The framework classifies fraud into internal fraud (by the insurer's own staff), distribution channel fraud (involving intermediaries including brokers), policyholder and claims fraud (inflated or fabricated claims and proposal misrepresentation), external fraud (third parties and fraud rings, including vendors and repairers), and affinity or complex fraud (coordinated multi-party schemes spanning categories). Cyber or new-age fraud is recognised explicitly with its own indicators and separate reporting. For commercial lines, policyholder and claims fraud is the most familiar surface (overstated stock values, exaggerated repair costs, manufactured liability claims), but distribution channel fraud is the category that brings brokers directly into scope. Affinity or complex fraud is the most analytically demanding because it spans multiple parties and policies in patterns invisible at the single-claim level, requiring data and pattern analysis to detect. External fraud matters in commercial lines because networks of garages, contractors and other vendors can inflate the costs feeding into claims.
How can a broker keep a legitimate commercial claim from being delayed by fraud screening?

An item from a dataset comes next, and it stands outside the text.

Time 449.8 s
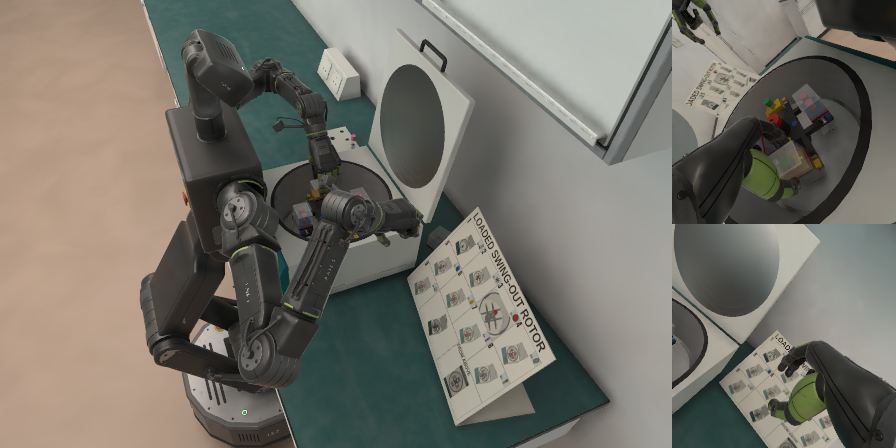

The most effective protection is a complete, internally consistent claim file prepared before submission. The framework's red-flag indicators are designed to surface inconsistencies: values that do not reconcile, documentation that does not match the policy wording, loss descriptions that diverge from the proposal. A clean, wording-grounded, internally consistent file does not trip these indicators. Practically, that means accurate sum insured and inventory data, clear loss documentation, surveyor and loss adjuster reports that reconcile with the policy terms, and proposal information that matches the eventual claim. Brokers should treat claims documentation as a fraud-resilience exercise and assemble the supporting evidence at first notification of loss rather than reconstructing it under investigation. They should also manage client expectations, explaining that structured fraud screening on large claims is now standard practice under the framework and not a sign the insurer doubts the claim. This framing keeps a routine, governed process from being mistaken for bad faith.
How does the framework treat cyber and digital fraud in commercial insurance?
The 2025 Guidelines recognise cyber or new-age fraud as a distinct category rather than folding it into external fraud. They require dedicated red-flag indicators, investigation procedures and separate reporting for cyber fraud, and expect insurers to build enterprise-wide cybersecurity infrastructure as part of fraud prevention and to deploy teams with the technological expertise to detect cyber-enabled fraud. For commercial lines, this matters because digital channels, electronic policy issuance and online claims create new fraud surfaces: account takeover, fabricated digital documentation, and manipulation of e-policy records. As commercial broking moves increasingly to digital interfaces, the integrity and auditability of the documents and data a broker handles become a fraud-governance concern, not just an operational one. Brokers should ensure secure, traceable document and data handling, maintain clean audit trails for digitally issued policies and claims, and be alert to digital manipulation in the documentation they receive from clients and service providers. This also dovetails with the broader IRDAI information and cyber security obligations now applying to intermediaries.